User talk:ThomasBot/archive

From Wikisource
Jump to navigation Jump to search

How can I help?

the robot looks for special strings in the pages. if none is found, then it tries to guess using a program called Texcat.

here is how to help:

  • check the list in User:ThomasBot/unknown. you can help the bot by adding category tags to these pages.
  • Note: the russian tag is : Category:Русский. The greek tags are Category:Φιλοσοφία and Category:Ελληνικά.
  • the help of somebody able to tell russian, serbian and ukrainian apart would be greatly appreciated.
  • check the other lists. there might be pages that are misclassified. In this case, category tags can resolve the problem too.
  • you might propose that a new special string be added the robot. please do this only if you know see that a significant number of pages can be gained; you do not want to add new string for just one page, it is much better that you add a category tag to the page.

Here is the current set of strings recognized by the robot:

                if lowtext.find("[[category:ia:") != -1:
                    output = "interlingua (categorized)"

                elif lowtext.find("[[category:fr:") != -1:
                    output = "french (categorized)"
                elif lowtext.find(u"[[category:fran\xe7ais") != -1:
                    output = "french (categorized)"
                elif text.find("{{Philo}}") != -1:
                    output = "french (philo)"
                elif text.find("[[Wikisource:Election data]] > [[France, cantonales 2004]] >") != -1:
                    output = "french (election data)"

                elif lowtext.find("[[category:da:") != -1:
                    output = "danish (categorized)"
                    
                elif lowtext.find("[[category:psalmer") != -1:
                    output = "swedish (categorized)"

                elif lowtext.find("[[category:norsk") != -1:
                    output = "norwegian (categorized)"

                elif lowtext.find("[[category:de:") != -1:
                    output = "german (categorized)"
                elif lowtext.find("[[category:deutsch") != -1:
                    output = "german (categorized)"
                elif text.find("[[Wikisource:Autoren") != -1:
                    output = "german (author page)"
                elif text.find("[[Category:Autor (deutsch)") != -1:
                    output = "german (author page)"
                elif text.find("{{Autor|") != -1:
                    output = "german (author page)"

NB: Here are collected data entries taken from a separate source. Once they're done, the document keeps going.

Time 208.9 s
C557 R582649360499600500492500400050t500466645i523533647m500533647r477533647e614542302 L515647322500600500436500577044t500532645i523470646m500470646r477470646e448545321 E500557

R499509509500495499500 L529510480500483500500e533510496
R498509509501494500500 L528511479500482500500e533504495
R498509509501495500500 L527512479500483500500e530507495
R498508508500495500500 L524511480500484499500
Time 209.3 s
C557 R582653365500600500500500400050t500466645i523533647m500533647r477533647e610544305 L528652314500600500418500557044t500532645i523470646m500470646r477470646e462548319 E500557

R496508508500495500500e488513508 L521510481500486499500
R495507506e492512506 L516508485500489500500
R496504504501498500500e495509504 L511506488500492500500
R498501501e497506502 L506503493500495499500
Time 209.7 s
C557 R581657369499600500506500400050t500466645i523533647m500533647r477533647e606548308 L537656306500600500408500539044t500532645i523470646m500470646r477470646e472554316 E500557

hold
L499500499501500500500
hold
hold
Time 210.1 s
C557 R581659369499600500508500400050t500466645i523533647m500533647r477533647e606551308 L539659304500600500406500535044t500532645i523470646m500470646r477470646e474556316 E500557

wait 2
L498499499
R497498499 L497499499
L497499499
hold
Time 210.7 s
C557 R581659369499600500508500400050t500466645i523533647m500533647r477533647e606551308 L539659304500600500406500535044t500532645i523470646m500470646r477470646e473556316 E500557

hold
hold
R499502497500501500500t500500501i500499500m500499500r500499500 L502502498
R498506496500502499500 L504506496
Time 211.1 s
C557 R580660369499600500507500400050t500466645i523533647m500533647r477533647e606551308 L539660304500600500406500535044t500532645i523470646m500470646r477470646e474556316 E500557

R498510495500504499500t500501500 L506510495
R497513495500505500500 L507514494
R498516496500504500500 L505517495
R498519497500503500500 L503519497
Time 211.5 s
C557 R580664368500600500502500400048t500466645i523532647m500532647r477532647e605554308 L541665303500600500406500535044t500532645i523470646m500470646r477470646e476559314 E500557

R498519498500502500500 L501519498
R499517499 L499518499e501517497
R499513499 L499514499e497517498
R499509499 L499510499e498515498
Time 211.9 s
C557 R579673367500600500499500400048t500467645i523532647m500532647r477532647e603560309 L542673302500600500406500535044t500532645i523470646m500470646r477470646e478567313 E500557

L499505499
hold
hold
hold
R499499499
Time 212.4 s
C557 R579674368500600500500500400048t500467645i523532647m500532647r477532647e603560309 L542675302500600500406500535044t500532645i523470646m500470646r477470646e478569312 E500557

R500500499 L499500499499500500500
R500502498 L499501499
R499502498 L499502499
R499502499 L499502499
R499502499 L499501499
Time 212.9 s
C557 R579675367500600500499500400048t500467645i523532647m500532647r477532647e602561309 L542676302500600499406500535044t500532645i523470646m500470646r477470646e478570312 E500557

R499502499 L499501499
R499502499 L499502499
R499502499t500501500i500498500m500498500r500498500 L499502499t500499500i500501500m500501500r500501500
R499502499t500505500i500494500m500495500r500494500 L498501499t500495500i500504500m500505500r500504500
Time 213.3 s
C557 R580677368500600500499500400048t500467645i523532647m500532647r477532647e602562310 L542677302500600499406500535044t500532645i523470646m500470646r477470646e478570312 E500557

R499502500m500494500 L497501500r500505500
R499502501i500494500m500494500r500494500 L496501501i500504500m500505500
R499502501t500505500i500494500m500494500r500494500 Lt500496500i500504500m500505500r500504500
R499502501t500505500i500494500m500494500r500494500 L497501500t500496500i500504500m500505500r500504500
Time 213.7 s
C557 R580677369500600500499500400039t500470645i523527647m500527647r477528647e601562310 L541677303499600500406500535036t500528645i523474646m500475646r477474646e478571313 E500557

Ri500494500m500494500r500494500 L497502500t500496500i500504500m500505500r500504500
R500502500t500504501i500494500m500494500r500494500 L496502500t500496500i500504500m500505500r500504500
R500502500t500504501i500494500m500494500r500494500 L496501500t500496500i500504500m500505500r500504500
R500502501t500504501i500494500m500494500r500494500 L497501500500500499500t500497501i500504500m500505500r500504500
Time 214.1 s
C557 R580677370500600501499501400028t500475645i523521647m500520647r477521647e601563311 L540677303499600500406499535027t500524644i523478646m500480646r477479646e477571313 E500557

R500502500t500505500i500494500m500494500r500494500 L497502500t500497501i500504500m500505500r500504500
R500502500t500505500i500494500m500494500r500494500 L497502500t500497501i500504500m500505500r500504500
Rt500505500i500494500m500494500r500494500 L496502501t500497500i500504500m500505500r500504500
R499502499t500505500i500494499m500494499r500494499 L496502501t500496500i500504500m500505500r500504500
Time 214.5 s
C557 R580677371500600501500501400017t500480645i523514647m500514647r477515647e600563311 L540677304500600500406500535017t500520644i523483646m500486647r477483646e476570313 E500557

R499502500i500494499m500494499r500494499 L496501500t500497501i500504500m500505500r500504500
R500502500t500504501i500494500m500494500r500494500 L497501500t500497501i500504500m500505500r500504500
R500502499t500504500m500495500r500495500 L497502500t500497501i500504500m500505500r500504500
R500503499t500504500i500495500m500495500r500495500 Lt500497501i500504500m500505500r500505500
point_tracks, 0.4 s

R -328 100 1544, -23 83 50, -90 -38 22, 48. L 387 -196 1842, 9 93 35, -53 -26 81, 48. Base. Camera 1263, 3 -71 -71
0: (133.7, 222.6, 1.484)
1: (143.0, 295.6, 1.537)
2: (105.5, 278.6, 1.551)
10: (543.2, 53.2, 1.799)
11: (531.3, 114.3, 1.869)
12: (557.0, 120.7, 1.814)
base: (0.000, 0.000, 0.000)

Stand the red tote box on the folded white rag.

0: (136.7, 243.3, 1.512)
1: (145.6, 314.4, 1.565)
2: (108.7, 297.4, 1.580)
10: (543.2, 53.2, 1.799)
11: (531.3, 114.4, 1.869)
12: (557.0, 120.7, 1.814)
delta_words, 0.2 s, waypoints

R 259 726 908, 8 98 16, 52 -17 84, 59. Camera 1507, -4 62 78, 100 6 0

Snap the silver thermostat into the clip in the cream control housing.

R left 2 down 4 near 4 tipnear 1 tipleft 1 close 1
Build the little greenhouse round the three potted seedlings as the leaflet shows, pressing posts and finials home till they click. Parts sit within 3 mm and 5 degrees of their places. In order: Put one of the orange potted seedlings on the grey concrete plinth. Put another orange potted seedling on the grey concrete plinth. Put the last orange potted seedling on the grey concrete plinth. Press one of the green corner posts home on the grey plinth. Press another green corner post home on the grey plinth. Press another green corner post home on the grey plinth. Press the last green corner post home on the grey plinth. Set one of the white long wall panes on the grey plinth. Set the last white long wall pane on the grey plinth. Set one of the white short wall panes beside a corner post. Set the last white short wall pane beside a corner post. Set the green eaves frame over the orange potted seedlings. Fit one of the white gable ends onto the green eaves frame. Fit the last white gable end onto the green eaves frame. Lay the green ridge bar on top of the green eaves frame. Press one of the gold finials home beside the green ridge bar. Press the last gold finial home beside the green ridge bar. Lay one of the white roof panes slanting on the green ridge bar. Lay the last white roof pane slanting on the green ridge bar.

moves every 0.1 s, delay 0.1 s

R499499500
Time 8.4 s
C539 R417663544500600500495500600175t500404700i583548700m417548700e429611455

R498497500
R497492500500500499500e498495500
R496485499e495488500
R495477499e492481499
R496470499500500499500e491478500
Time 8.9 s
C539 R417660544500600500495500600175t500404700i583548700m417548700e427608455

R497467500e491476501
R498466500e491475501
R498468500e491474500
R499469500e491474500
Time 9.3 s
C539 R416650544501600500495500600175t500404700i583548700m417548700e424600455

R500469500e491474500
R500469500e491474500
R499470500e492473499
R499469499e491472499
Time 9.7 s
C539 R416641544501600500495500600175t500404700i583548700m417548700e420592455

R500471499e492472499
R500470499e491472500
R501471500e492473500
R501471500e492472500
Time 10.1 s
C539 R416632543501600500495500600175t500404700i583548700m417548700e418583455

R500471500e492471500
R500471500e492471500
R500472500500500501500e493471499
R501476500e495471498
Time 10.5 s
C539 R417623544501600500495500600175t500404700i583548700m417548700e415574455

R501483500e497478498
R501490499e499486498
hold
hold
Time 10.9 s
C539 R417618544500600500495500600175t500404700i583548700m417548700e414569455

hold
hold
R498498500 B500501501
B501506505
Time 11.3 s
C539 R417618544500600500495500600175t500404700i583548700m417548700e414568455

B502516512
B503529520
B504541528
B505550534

                elif text.find("<[[Wikisource:Authors") != -1:
                    output = "english (author page)"
                elif text.find("{{Author|") != -1:
                    output = "english (author page)"
                elif text.find("[[Category:English") != -1:
                    output = "english (categorized)"
                elif text.find("[[2001 UK general election|") != -1:
                    output = "english (election data)"
                elif text.find("This is a snapshot of the CIA World Fact Book") != -1:
                    output = "english (cia)"
                elif text.find("<[[2000 US Presidential Election]]") != -1:
                    output = "english (election data)"
                elif text.find("[[Author:Stephen Crane|other works]]") != -1:
                    output = "english (crane)"
                elif text.find("{{Emily Dickinson Index}}") != -1:
                    output = "english (Dickinson poem)"
                elif text.find("[[Category:James Fenimore Cooper") != -1:
                    output = "english (Cooper)"
                elif text.find("<[[The Book of Mormon]]") != -1:
                    output = "english (mormon)"
                elif text.find("{{Pioneers-Mini-TOC}}") != -1:
                    output = "english (pioneers)"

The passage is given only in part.